Seperti dikutif RMOL 12/4/2019.
Calon Wakil Presiden (cawapres) nomor urut 01 Ma'ruf Amin ikut berpidato dalam acara Konvensi Rakyat Optimis Indonesia Maju. Dia melanjutkan pidato kebangsaan calon presiden Joko Widodo. Dalam pidatonya, Ma'ruf menjelaskan pendapatnya, kenapa dia dan Jokowi harus memenangkan Pemilihan Presiden 2019. " Untuk Indonesia maju, kita harus menang. Kita pantas menang karena kita punya modal yang besar", kata Ma'ruf di Sentul International Convention center. Modal yang dimaksud Ma'ruf bukan uang melainkan hasil kerja pemerintah Joko Widodo dan Jusuf Kalla. Ma'ruf mengatakan Jokowi-JK sudah meletakkan dasar pembangunan yang kuat. Seperti dilansir Kompas, 24/2/2019.
Indonesia Maju tentunya merupakan harapan bangsa Indonesia. Yang sampai saat ini Indonesia masih dalam kondisi memprihatinkan. Indonesia di rundung multikritis mulai dari bidang ekonomi, sosial, budaya, pendidikan, kesehatan dan politik.
Karut marutnya bidang ekonomi membuat bangsa Indonesia terpuruk. Kurs rupiah yang selalu melemah, sementara kebutuhan pokok semakin meningkat harganya. Pengangguran semakin banyak karena lapangan kerja di kuasai luar negeri. Aset-aset negara seperti Sumber Daya Alam (SDA) dan Sumber Daya Manusia (SDM) dikuasai juga.

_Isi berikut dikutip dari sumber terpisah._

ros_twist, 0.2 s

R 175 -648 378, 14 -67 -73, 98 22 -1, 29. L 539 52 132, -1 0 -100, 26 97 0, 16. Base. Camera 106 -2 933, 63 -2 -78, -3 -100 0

Pergaulan seks bebas antara pria dan wanita sudah bukan rahasia umum lagi. Pelecehan dan penyimpanan seksual merajalela di mana-mana. Pergaulan anak remaja seperti Anak Baru Gede (ABG) telah terkontaminasi pergaulan barat. Wanita, berpakaian tidak menutup aurat. Pria dan wanita bergaul tanpa batas. Perlakuan terhadap orang yang lebih tua sudah tak beradab. Semua itu karena mereka berlindung dibawah Hak Azasi Manusia (HAM).
Kebudayaan daerah di Indonesia masih mengungkung masyarakat sekitar. Mereka masih mengagungkan dan melestarikan budaya daerahnya. Walaupun sebenarnya tidak sesuai dengan kebiasaan orang timur yang menjunjung tinggi norma-norma agama. Pemerintah malah mendukung dan harus tetap melestarikan kebudayaan daerahnya, seperti di Papua dengan kotekanya, di Jawa dengan konde dan kebaya.

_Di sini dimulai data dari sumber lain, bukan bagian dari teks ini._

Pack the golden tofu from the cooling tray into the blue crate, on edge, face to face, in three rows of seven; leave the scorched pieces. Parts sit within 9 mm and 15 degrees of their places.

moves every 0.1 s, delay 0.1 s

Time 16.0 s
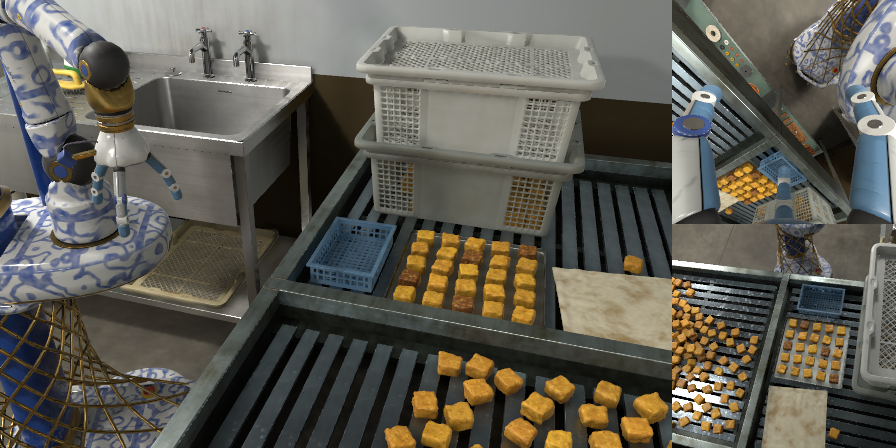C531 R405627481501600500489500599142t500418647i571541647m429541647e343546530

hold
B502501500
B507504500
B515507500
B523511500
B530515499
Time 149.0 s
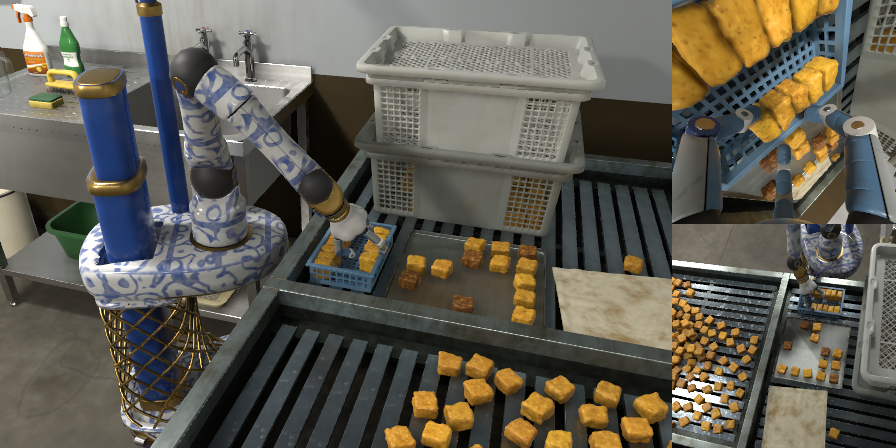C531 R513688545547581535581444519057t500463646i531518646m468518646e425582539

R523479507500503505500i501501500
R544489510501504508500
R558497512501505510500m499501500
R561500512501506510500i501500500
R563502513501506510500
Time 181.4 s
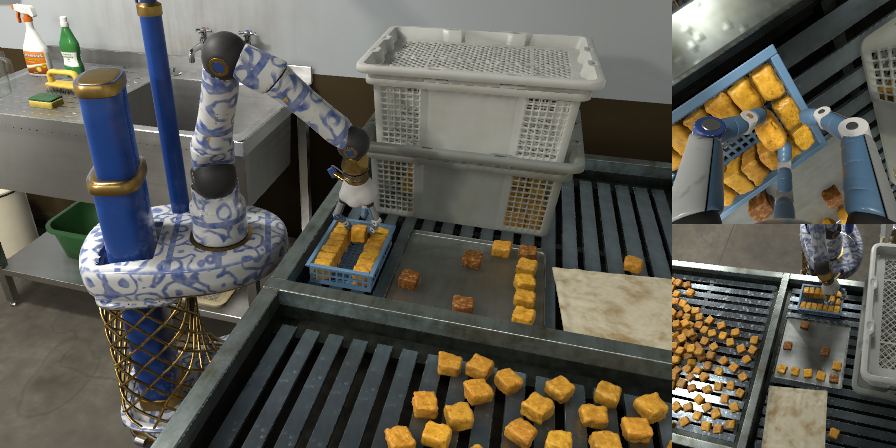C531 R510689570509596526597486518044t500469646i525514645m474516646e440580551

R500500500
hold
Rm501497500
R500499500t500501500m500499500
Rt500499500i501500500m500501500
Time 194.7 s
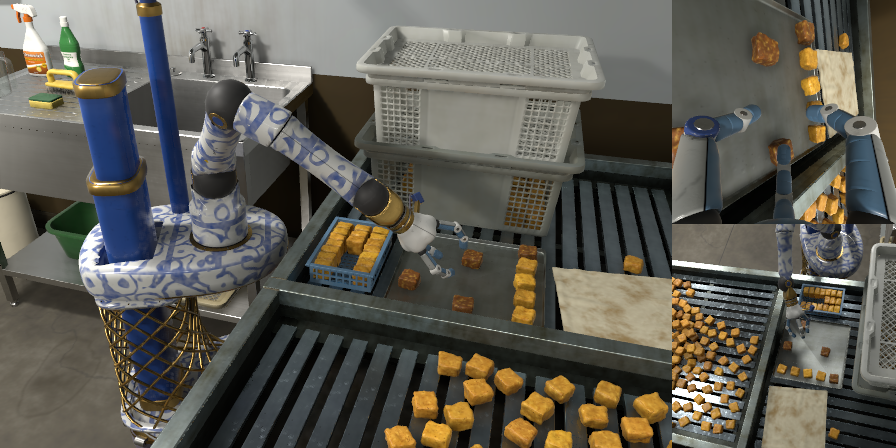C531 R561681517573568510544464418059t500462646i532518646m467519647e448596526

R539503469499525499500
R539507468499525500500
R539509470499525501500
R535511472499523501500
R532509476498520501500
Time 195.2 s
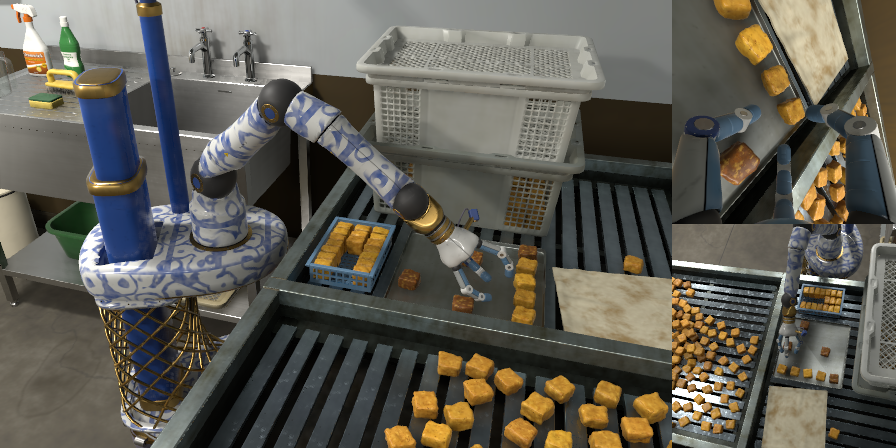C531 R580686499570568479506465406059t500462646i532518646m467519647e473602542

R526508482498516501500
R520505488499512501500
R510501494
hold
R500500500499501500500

Biaya pendidikan dan kesehatan saat ini sangat mahal. Pendidikan dan kesehatan yang berkualitas begitu sulit didapat. Untuk mengantisipasi dana kesehatan dan pendidikan, pemerintah mengeluarkan BPJS, kartu sehat, kartu pintar, kartu miskin dan kartu -kartu lainnya. Tapi bukannya menolong rakyat, malah menjerat rakyat dengan di wajibkannya membayar BPJS dan kartu-kartu lain setiap bulannya. Pembayaran ini bertujuan untuk kesejahteraan masyarakat, tapi pada kenyataannya semua itu tidak bisa di nikmati mereka. Padahal mereka membayar rutin setiap bulannya baik dalam keadaan sehat ataupun sakit. Bila mereka sakit kartu itu bisa dipergunakan tapi bila mereka sehat akan dilimpahkan kepada yang sakit. Pertanyaannya dana itu dilimpahkan kepada siapa? Tak jelas.

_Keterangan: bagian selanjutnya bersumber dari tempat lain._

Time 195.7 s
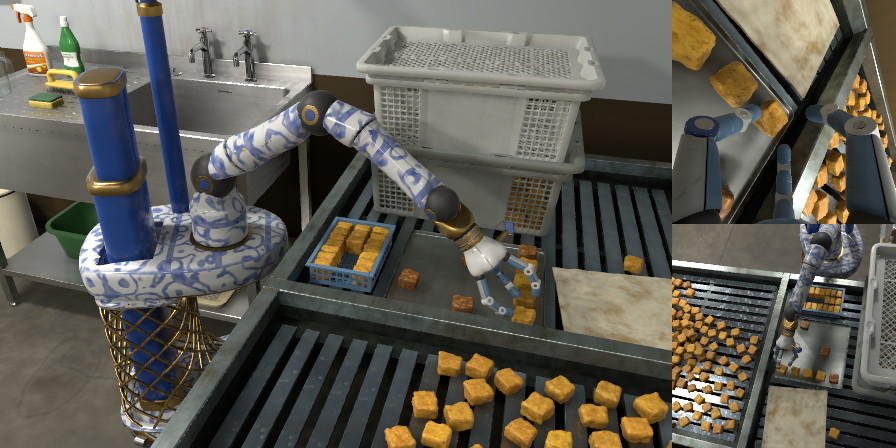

Perpolitikan di Indonesia pun sangat tidak mencerdaskan umat. Bahkan banyak undang-undang yang dibuat namun dilanggar sendiri. Mereka membuat hukum setelah ada peristiwa yang terjadi dan meresahkan. Apabila kejadian itu tidak meresahkan dan membuat si pelaku merasa tidak keberatan. Tidak apa-apa.
Kondisi Indonesia yang sedang multikritis saat ini, diakibatkan karena berkhidmat kepada sekulerisme dan demokrasi yang merupakan sistem warisan penjajah yang di turunkan secara turun-temurun kepada masyarakat, hingga mendarah daging dan sulit dihilangkan. Umat Islam harus bangkit dari keterpurukan.
Indonesia sebagai negara yang mayoritas umat Islam akan maju dan bangkit hanya dengan kembali kepada jati dirinya sebagai umat Islam yang menerapkan hukum-hukum Islam. Bukan dengan mengikuti terus dan mempertahankan sistem rusak yang menjadi alat pemilik modal besar. Jika Indonesia terus mengikuti sistem ini, Indonesia selamanya akan menjadi negara pembebek yang akan membuat Indonesia semakin jatuh dan terpuruk. Wallahu a'lam.